Mengamankan Keamanan Saat Memanaskan Wafer Menggunakan Sinar Infra Merah
Sejujurnya, menggabungkan lampu inframerah berkekuatan tinggi dengan bahan pelarut yang mudah terbakar merupakan cara yang sangat berbahaya. Pada tahap pembersihan wafer menggunakan bahan kimia, hal terakhir yang diinginkan adalah adanya sumber api yang berada di dekat uap-uap yang mudah terbakar.
Kami telah menemukan cara yang lebih baik untuk mengatasi masalah ini. Alih-alih menggunakan lampu biasa, kami membungkus elemen pemanas tersebut dalam lapisan khusus yang tahan terhadap bahan kimia.
Menemukan Keseimbangan yang Tepat
Ada tantangan dalam menentukan posisi lampu tersebut. Jika lampu diletakkan terlalu dekat, maka akan muncul “titik panas” pada permukaan wafer. Itu tentu tidak baik. Namun, jika lampu diletakkan terlalu jauh, efisiensi pemanasan akan menurun, sehingga waktu pemrosesan pun menjadi lebih lama.
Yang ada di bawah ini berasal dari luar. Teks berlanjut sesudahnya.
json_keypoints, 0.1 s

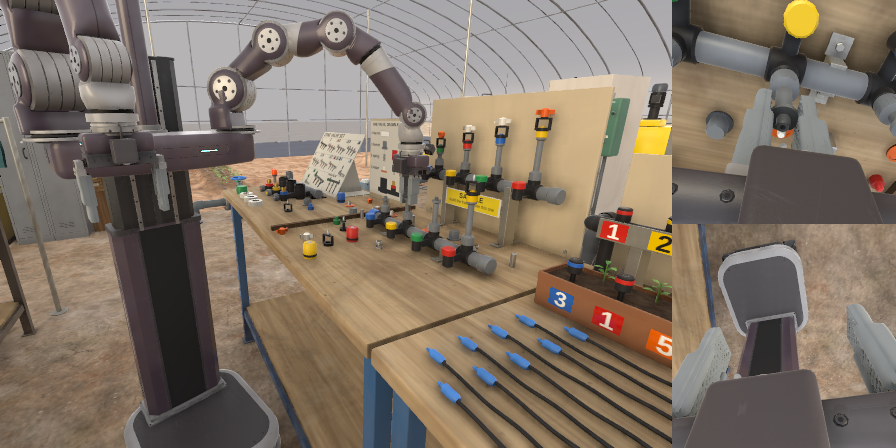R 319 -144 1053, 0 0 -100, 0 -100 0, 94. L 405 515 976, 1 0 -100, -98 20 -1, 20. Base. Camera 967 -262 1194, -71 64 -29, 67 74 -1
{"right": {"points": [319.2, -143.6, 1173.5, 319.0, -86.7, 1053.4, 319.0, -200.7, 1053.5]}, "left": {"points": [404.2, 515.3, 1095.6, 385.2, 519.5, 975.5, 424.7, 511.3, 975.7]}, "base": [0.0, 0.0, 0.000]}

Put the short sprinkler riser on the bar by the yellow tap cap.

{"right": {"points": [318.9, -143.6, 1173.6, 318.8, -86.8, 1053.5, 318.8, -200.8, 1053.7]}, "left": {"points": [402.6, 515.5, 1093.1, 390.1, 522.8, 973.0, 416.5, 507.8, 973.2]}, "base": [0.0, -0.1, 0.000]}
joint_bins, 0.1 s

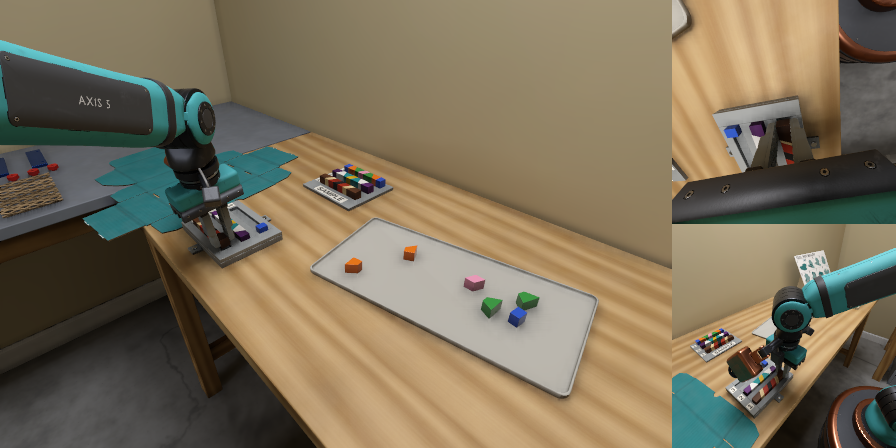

Untuk mengatasi hal ini, kami memasukkan elemen pemanas ke dalam wadah tertutup yang terbuat dari safir atau kuarsa yang tahan terhadap bahan kimia. Ini berfungsi sebagai perisai fisik yang melindungi lampu dari udara di sekitarnya. Dengan demikian, meskipun terjadi kebocoran bahan kimia, lampu tetap tidak akan menyebabkan kebakaran.
Memastikan Stabilitas
Stabilitas sangat penting di sini. Kami menggunakan kuarsa yang dilapisi khusus atau desain berdinding ganda, karena goncangan termal dapat merusak lampu. Jika suhu cairan pembersih berubah-ubah, lampu yang murah akan mudah rusak. Selain itu, lapisan pelindung tersebut juga mencegah masuknya kelembapan dan gas-gas korosif. Biasanya, inilah penyebab kerusakan lampu—elektroda-lah yang rusak akibat pengaruh bahan kimia. Desain ini mencegah hal tersebut terjadi.
Kompromi yang Harus Diterima
Namun, ada satu kekurangan: karena adanya lapisan pelindung tersebut, panas yang dihasilkan oleh lampu sedikit berkurang. Meski tidak banyak, lapisan tersebut tetap menyerap sebagian energi sebelum energi tersebut sampai ke wafer. Anda perlu menyesuaikan suplai daya agar kecepatan pemrosesan tetap optimal.
Satu hal lagi yang perlu diperhatikan: jangan lupa tentang aliran udara. Meskipun lampu sudah tertutup, sistem pengeluaran udara tetap diperlukan untuk menjaga level bahan pelarut tetap di bawah batas yang aman. Keselamatan selalu harus didahulukan.